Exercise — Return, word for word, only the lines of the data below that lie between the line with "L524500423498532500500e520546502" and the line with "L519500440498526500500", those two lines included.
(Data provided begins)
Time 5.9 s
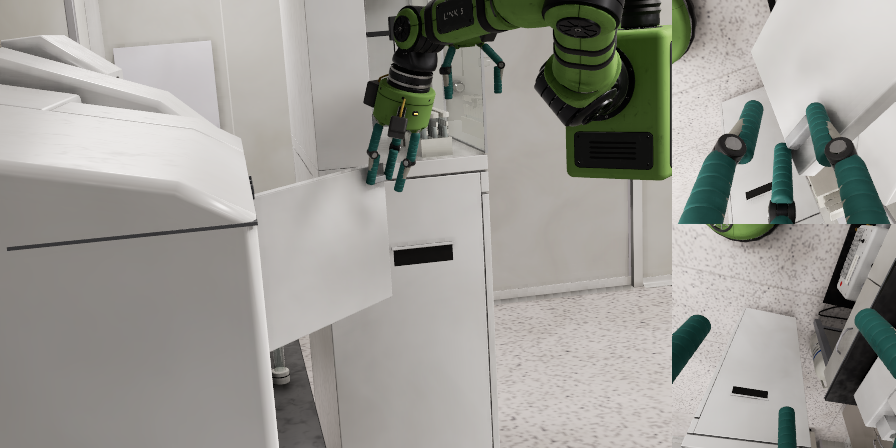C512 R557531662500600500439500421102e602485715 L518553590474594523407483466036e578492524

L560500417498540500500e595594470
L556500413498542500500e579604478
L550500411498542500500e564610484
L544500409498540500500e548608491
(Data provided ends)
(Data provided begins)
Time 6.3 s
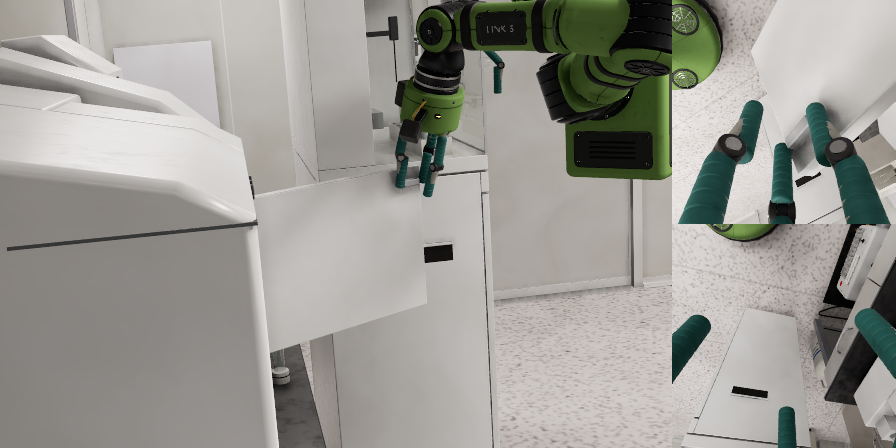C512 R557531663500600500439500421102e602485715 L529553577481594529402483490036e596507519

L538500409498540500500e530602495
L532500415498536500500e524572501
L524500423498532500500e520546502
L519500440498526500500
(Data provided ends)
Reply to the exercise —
L524500423498532500500e520546502
L519500440498526500500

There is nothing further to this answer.